I do however understand the problem within the NT kernel, I also acknowledge that exploiting the flaw on NT in protected mode would be difficult, under some circumstances.
The flaw is easily exploited on Win9x, but you know how it is.
Also, on installing Virtual Device Drivers, there is an undocumented call on Win9x systems that doesn't require any installation of any files, perhaps these sort of surprises are effective in NT too.

http://www.coderz.net/29a/29a-3/29A-3.2_5

ecksor

Flaws in Win 9x are one thing, it doesn't claim to have anything in the way of a security model, but NT is a different kettle of fish. An administrator _should_ be able to install device drivers, which should mediate access from userland processes to privileged parts of the kernel, hardware, etc.

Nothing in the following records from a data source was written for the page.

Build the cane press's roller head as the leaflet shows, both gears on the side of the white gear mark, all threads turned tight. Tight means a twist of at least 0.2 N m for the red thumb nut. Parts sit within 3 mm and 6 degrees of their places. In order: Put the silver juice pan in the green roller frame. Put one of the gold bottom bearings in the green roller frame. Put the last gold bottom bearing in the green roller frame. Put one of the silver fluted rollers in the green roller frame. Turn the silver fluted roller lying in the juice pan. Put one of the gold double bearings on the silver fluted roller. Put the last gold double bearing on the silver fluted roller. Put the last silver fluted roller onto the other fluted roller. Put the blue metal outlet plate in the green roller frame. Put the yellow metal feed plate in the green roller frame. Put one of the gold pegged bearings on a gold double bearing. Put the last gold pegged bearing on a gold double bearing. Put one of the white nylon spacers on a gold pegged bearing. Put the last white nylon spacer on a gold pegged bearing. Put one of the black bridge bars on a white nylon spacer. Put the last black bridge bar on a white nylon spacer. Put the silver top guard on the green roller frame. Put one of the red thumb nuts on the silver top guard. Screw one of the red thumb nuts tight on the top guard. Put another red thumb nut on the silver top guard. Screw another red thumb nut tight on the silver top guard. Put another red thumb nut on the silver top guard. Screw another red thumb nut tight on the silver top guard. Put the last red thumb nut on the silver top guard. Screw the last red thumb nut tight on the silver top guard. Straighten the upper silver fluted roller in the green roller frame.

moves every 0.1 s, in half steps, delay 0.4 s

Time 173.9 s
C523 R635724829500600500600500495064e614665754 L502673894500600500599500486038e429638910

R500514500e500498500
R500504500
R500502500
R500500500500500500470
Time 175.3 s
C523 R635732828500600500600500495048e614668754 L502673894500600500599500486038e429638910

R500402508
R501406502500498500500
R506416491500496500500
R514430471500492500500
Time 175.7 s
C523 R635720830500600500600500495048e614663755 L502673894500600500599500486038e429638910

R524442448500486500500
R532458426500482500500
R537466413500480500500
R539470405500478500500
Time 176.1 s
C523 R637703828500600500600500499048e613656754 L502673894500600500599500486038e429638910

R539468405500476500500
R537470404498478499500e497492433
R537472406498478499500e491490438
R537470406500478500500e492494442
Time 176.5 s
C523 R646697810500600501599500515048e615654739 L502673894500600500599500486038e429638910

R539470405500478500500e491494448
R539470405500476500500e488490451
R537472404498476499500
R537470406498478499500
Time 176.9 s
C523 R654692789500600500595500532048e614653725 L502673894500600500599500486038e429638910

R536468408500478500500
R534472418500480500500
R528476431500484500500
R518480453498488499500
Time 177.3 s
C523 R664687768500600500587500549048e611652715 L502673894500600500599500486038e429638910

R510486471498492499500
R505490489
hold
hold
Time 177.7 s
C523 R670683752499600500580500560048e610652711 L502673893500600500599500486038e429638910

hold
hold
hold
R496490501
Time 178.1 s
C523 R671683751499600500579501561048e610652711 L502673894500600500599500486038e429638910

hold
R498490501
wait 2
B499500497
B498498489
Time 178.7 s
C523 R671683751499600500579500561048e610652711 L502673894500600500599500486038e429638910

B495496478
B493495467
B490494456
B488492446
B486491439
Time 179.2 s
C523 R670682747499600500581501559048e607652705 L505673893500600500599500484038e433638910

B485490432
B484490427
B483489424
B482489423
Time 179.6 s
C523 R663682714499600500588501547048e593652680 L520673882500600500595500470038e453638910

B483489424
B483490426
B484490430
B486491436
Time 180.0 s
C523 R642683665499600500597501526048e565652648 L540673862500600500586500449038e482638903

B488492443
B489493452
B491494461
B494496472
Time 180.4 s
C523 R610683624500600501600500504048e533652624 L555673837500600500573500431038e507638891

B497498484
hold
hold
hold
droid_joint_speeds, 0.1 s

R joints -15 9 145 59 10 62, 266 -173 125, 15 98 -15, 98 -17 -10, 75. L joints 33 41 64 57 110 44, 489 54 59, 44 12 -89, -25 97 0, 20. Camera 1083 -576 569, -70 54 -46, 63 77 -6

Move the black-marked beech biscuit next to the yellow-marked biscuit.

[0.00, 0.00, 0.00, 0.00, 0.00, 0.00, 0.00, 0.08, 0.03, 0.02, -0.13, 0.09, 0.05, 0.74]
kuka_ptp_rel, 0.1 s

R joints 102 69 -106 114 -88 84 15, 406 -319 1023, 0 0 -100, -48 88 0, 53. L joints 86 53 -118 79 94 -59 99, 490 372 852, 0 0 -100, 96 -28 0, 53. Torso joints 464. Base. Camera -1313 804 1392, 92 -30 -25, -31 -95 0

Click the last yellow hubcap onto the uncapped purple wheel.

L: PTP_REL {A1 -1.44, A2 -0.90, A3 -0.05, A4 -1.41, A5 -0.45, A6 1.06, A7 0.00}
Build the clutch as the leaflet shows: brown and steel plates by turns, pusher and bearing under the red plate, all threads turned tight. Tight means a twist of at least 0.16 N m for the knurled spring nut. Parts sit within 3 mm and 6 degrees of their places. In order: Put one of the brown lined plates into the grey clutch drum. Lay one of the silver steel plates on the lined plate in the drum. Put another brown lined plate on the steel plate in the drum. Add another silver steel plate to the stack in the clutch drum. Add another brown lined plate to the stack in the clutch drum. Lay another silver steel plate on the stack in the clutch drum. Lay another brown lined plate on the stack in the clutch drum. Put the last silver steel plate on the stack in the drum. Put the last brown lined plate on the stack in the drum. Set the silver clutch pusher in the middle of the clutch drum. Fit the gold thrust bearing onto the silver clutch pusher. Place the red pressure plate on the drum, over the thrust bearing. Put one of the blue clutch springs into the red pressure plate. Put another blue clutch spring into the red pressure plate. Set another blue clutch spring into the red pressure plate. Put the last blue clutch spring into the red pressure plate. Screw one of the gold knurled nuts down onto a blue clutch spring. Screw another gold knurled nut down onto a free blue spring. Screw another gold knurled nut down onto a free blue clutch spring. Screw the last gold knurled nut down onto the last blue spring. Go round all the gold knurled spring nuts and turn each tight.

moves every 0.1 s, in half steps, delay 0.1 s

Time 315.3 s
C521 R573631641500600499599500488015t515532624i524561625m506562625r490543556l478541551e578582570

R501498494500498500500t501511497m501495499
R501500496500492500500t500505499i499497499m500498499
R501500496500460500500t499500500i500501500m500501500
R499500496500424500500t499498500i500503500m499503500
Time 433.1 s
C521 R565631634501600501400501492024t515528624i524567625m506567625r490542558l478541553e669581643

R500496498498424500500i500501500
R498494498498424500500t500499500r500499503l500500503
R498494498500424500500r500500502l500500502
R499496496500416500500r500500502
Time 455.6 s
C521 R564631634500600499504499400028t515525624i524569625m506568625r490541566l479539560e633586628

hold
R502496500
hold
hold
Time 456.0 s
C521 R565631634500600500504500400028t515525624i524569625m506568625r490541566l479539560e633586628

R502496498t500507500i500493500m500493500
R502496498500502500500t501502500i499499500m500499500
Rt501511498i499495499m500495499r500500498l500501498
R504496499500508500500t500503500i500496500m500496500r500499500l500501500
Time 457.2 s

Perhaps you can disable this behaviour in the kernel as you can with certain versions of unix, (or maybe not), but I still don't see how this is unexpected or undesirable behaviour ...

Martyr

Well, like I said, I'm not gonna talk about it like an eckspert. *wee joke*
But, yeah, I would have to agree with you and say its not that important, and doesn't really indicate undesirable operation of the system.
Its not somthing to immediately worry about I would imagine.
But I mean, nobody really knows the internals of the NT Operating System except for the people that designed it and so I think it would be arrogant to dismiss the ideas of people who have been hacking it for so long.The same people who are also adamant its possible to jump from "user mode" to "supervisor mode" on ix86 in Windows using some code, or atleast want it that way.
They aren't kids, and I doubt all of them talk nonsense.
Yes, it can be done on Windows9x easily, and so, who knows,what next?
Never say never, someone will always want to prove you wrong.
I'm only discussing what they've said, I honestly can say I'm baffled and confused by some of the terminology and technical terms used when reading these articles.
I can't say "I know enough about it and know its possible" or "not possible" yet.
Theres alot to learn and there seems to be alot of determined individuals out there willing to prove this problem on NT and I wouldn't underestimate them just yet.
Perhaps Microsoft have dealt with these problems in Win2k, I don't know.
But if nothing comes of the problem within the year, i'll be convinced its not possible.